Jaramillo, C., Lindner, M., & Rodejohann, W. (2021). Seesaw neutrino dark matter by freeze-out. Journal of Cosmology and Astroparticle Physics, 2021(04): 023. doi:10.1088/1475-7516/2021/04/023.


Cite as: https://hdl.handle.net/21.11116/0000-0009-034C-F
Abstract
We investigate whether right-handed neutrinos can play the role of the dark
matter of the Universe and be generated by the freeze-out production mechanism.

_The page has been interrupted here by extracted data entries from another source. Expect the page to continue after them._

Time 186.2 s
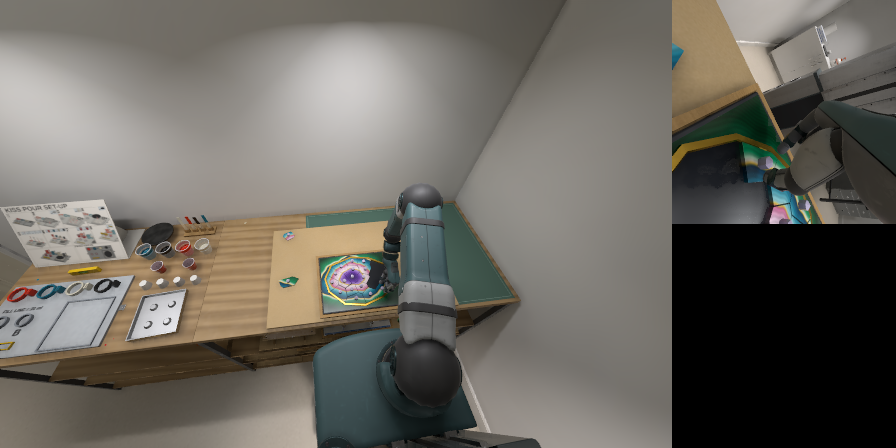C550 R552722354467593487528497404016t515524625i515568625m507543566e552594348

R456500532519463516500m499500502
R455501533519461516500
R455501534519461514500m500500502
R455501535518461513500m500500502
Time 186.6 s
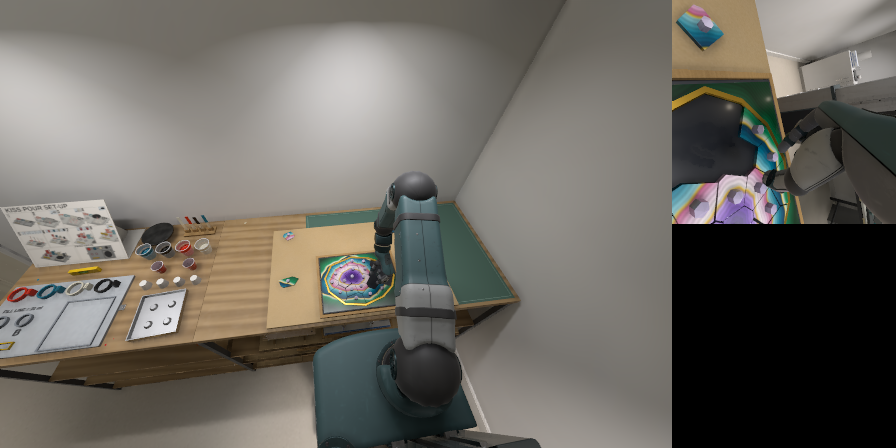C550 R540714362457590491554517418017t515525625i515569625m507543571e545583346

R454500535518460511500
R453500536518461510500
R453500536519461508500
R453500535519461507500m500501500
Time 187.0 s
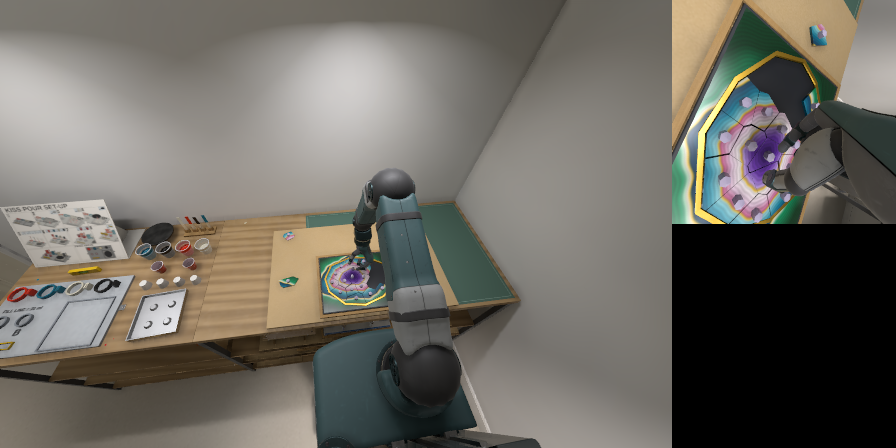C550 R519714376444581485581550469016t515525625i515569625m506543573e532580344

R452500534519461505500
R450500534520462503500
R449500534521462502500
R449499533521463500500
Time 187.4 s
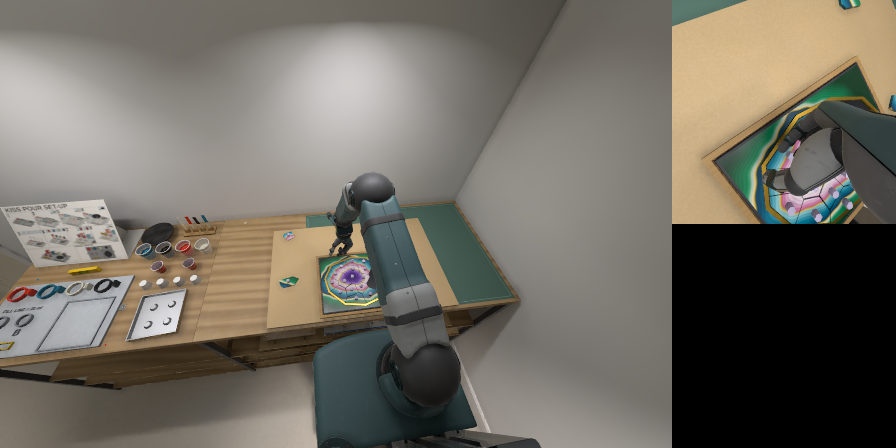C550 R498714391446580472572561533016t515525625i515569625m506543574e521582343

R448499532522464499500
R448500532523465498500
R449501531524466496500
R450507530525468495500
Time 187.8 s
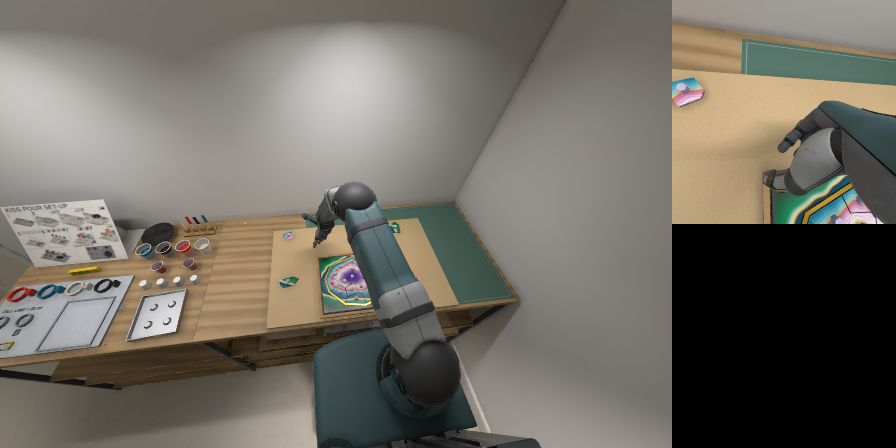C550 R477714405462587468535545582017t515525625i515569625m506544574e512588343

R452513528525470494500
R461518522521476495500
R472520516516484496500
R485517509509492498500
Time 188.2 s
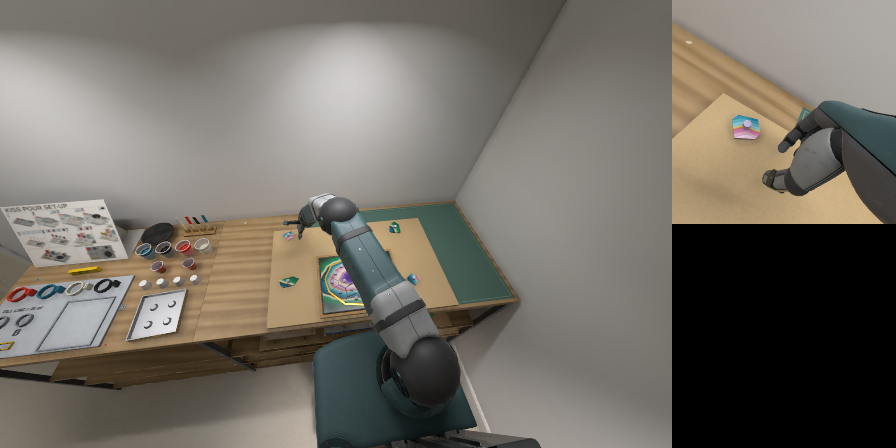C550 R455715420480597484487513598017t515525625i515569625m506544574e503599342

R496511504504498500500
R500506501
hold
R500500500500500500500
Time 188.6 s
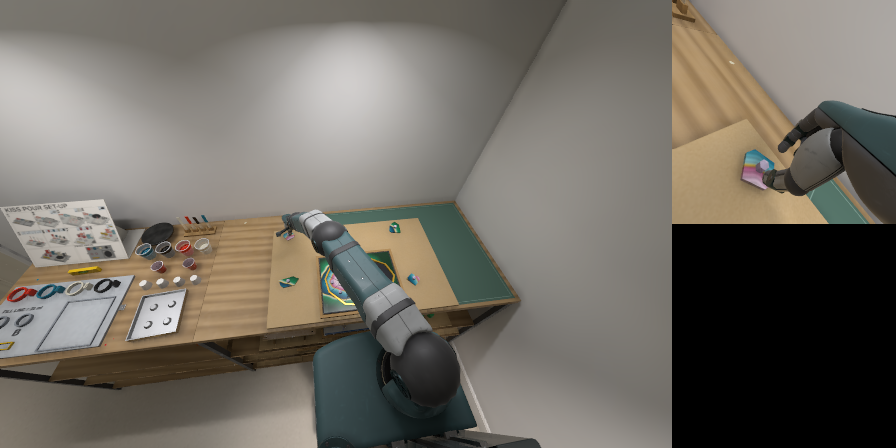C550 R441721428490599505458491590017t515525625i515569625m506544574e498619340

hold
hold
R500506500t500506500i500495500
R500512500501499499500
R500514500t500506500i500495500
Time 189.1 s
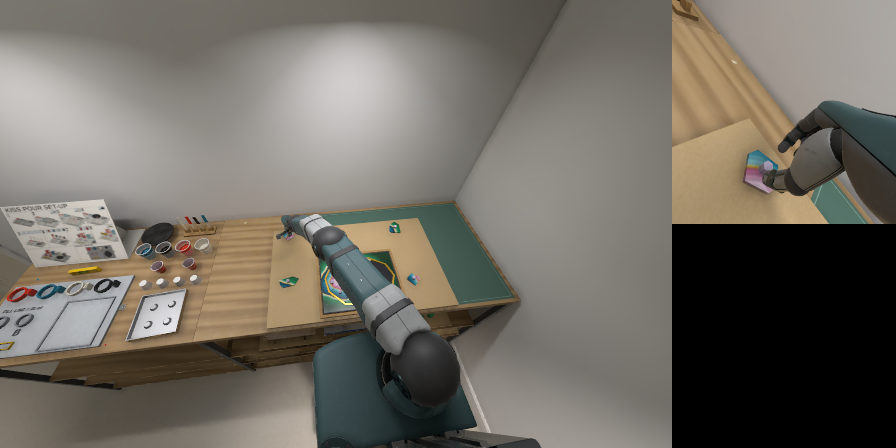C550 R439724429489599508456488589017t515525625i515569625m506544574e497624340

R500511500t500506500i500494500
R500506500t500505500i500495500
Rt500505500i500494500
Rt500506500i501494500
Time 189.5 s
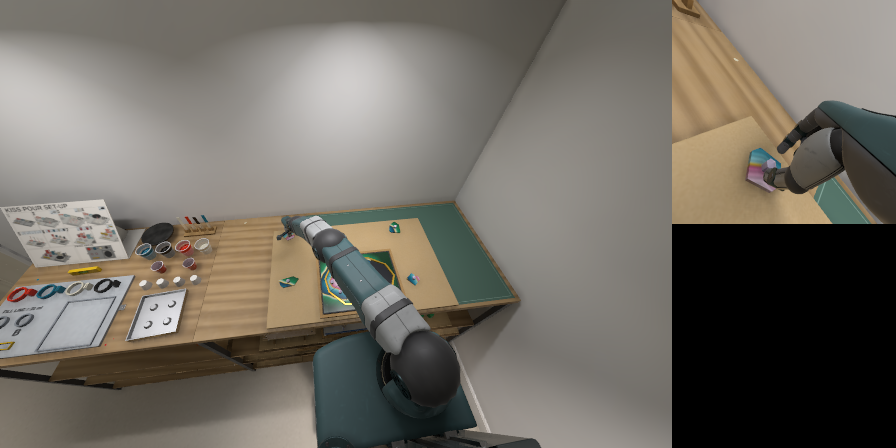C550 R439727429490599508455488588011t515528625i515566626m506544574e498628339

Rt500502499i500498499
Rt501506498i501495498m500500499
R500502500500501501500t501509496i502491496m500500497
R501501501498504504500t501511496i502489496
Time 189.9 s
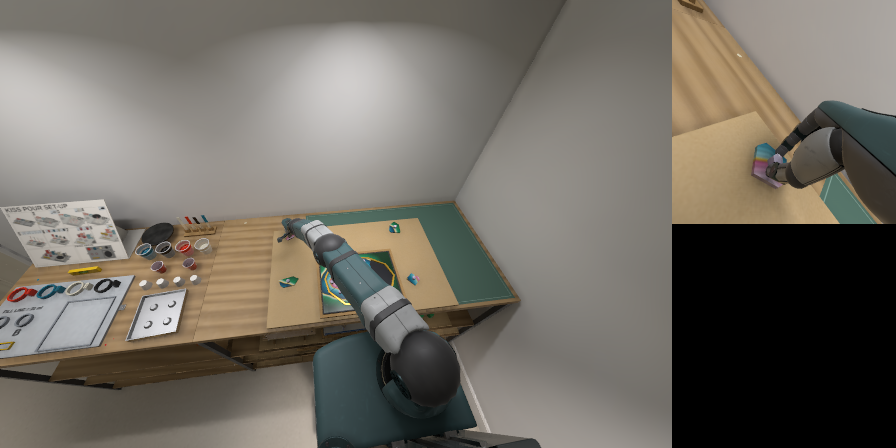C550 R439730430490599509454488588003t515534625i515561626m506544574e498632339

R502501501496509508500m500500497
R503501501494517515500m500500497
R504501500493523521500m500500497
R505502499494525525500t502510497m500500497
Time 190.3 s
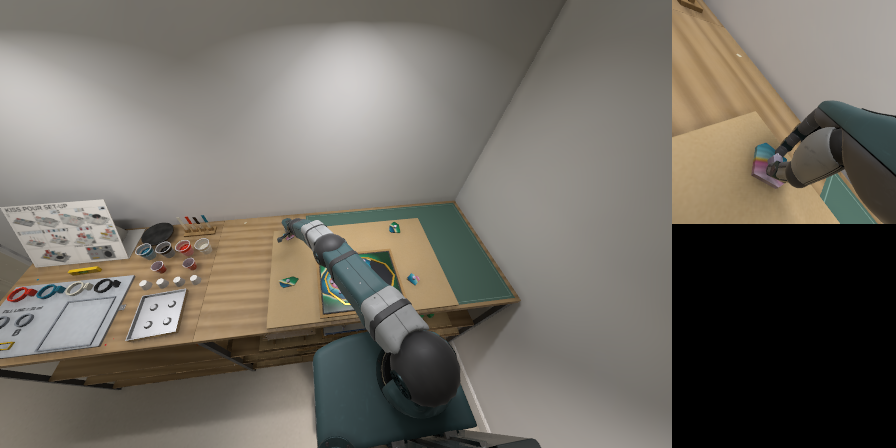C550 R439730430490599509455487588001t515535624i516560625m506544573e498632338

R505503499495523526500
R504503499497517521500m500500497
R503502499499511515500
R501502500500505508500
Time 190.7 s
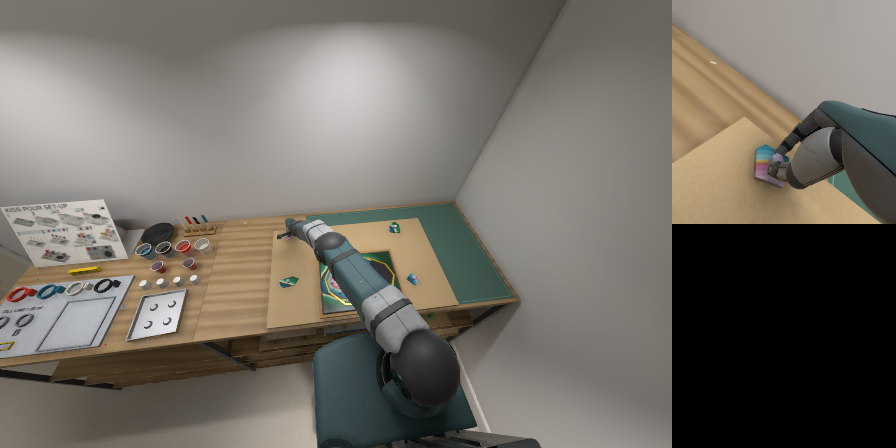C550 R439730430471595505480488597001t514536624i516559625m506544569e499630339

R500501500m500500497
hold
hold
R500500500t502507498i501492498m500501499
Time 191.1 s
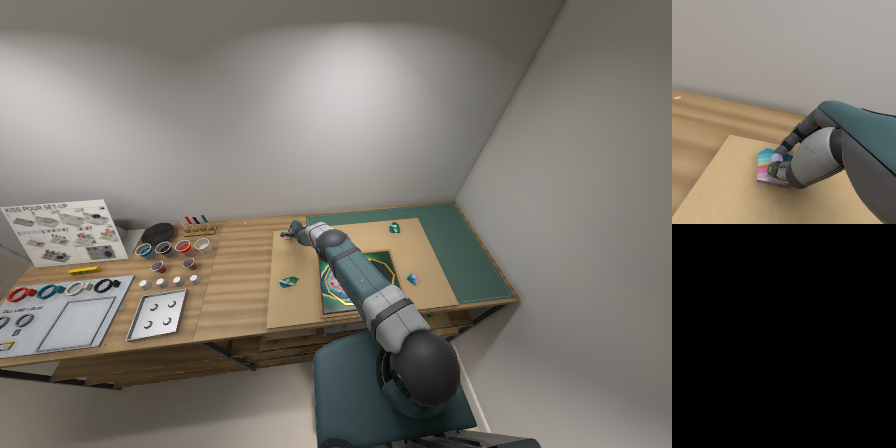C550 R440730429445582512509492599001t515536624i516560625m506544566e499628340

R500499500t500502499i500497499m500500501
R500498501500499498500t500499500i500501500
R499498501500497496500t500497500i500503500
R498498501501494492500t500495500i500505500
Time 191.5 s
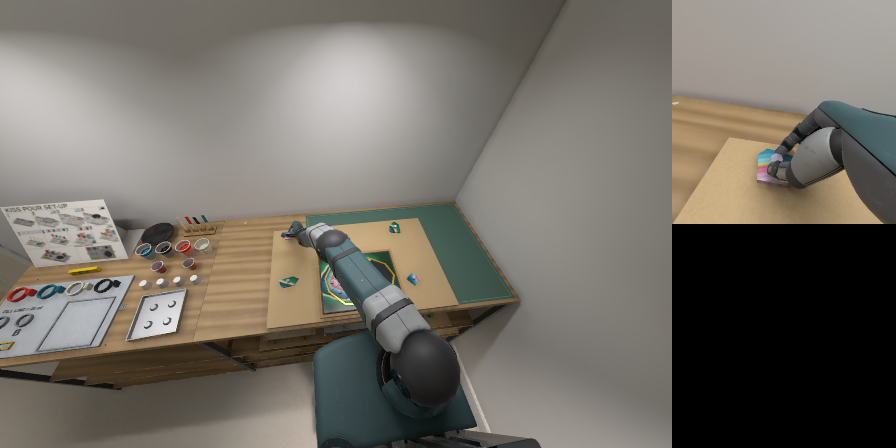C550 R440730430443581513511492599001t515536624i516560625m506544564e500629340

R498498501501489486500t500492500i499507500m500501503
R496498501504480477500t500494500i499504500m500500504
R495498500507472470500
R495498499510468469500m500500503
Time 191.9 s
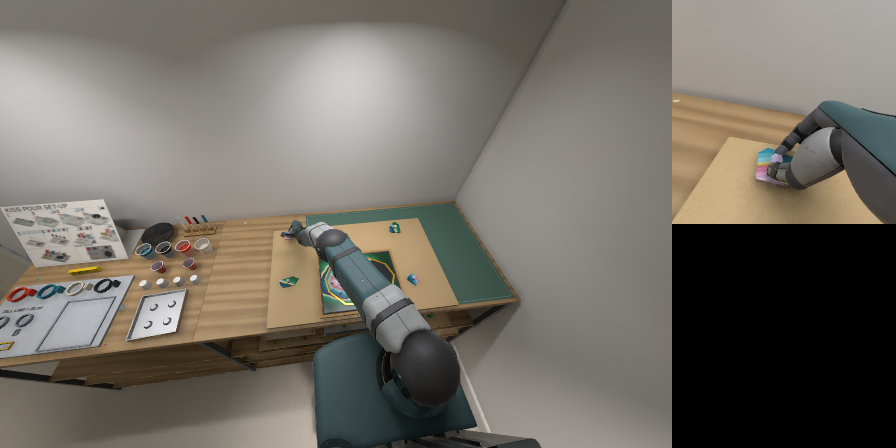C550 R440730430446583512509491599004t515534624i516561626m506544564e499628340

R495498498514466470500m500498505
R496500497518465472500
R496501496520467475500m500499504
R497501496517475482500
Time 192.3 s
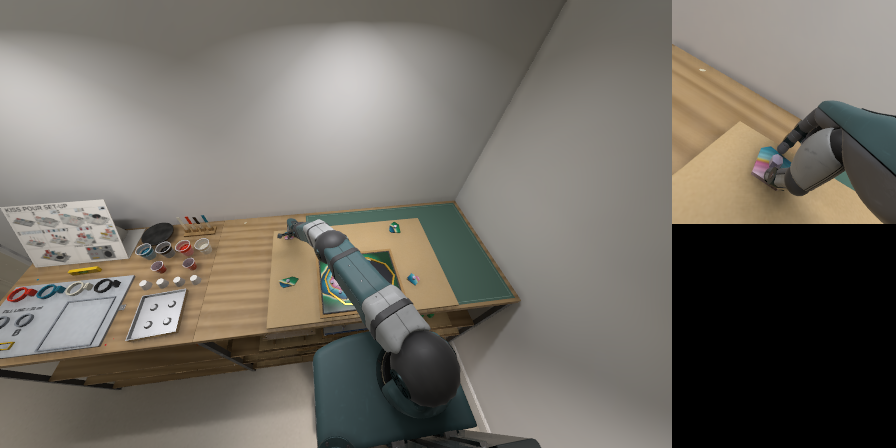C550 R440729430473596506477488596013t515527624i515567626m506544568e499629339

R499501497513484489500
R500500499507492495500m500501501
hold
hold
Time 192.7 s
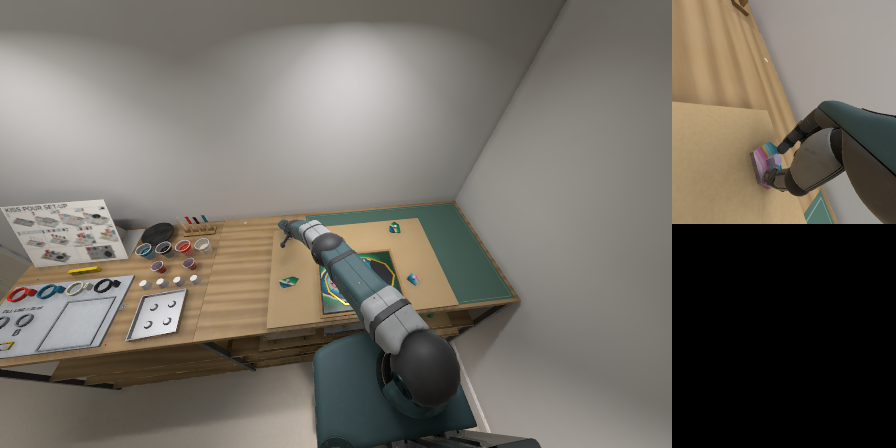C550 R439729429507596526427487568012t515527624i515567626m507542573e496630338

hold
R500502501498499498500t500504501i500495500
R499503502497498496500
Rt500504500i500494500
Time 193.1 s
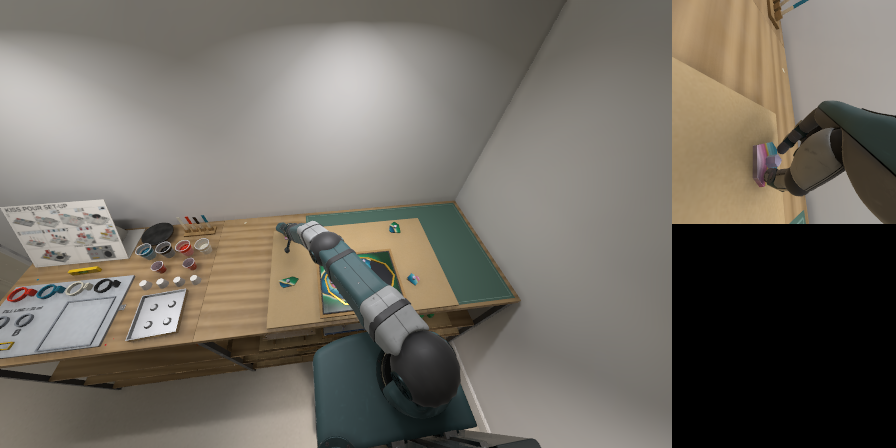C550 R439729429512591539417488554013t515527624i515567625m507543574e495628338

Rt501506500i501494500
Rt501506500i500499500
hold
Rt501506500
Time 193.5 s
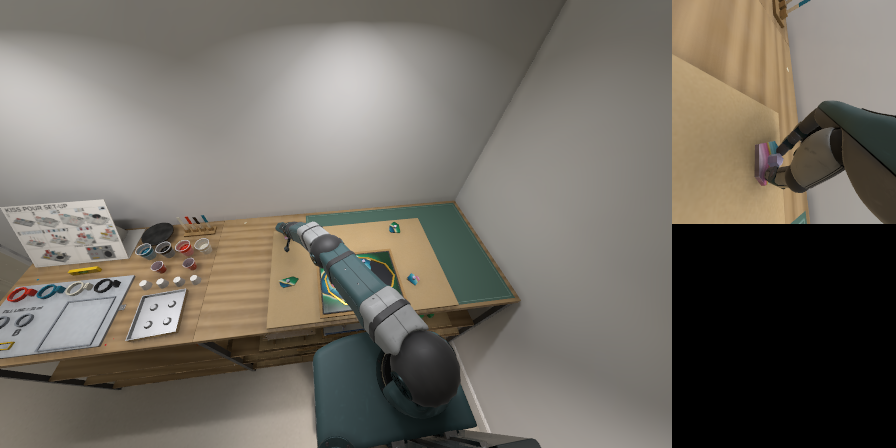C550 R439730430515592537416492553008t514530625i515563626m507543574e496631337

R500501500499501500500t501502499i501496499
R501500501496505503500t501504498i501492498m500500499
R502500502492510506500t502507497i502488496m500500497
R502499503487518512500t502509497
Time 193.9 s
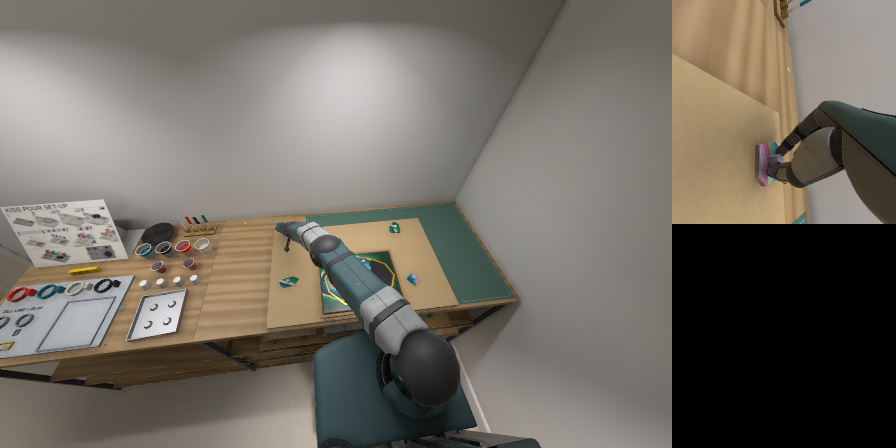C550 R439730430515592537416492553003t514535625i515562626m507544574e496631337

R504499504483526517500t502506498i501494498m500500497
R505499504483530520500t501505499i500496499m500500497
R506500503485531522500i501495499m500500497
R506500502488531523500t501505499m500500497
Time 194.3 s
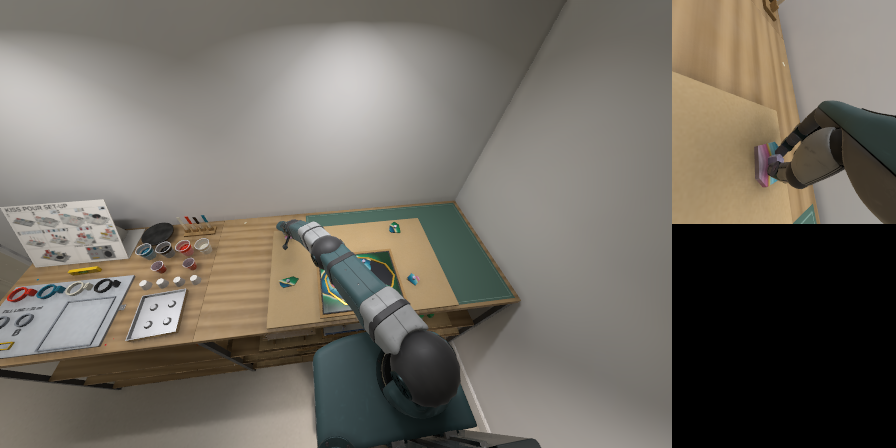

In the standard picture, the requirement of a long lifetime of the right-handed
neutrinos implies a small neutrino Yukawa coupling. As a consequence, they
never reach thermal equilibrium, thus prohibiting production by freeze-out. We
note that this limitation is alleviated if the neutrino Yukawa coupling is
large enough in the early Universe to thermalize the sterile neutrinos, and
then becomes tiny at a certain moment, which makes them drop out of
equilibrium. As a concrete example realization of this framework, we consider a
Froggatt-Nielsen model supplemented by an additional scalar field which obeys a
global symmetry (not the flavour symmetry). Initially, the vacuum expectation
value of the flavon is such, that the effective neutrino Yukawa coupling is
large and unsuppressed, keeping them in thermal equilibrium. At some point the
new scalar also gets a vacuum expectation value that breaks the symmetry. This
may occur in such a way that the vev of the flavon is shifted to a new
(smaller) value. In that case, the Yukawa coupling is reduced such that the
sterile neutrinos are rendered stable on cosmological time scales. We show that
this mechanism works for a wide range of sterile neutrino masses.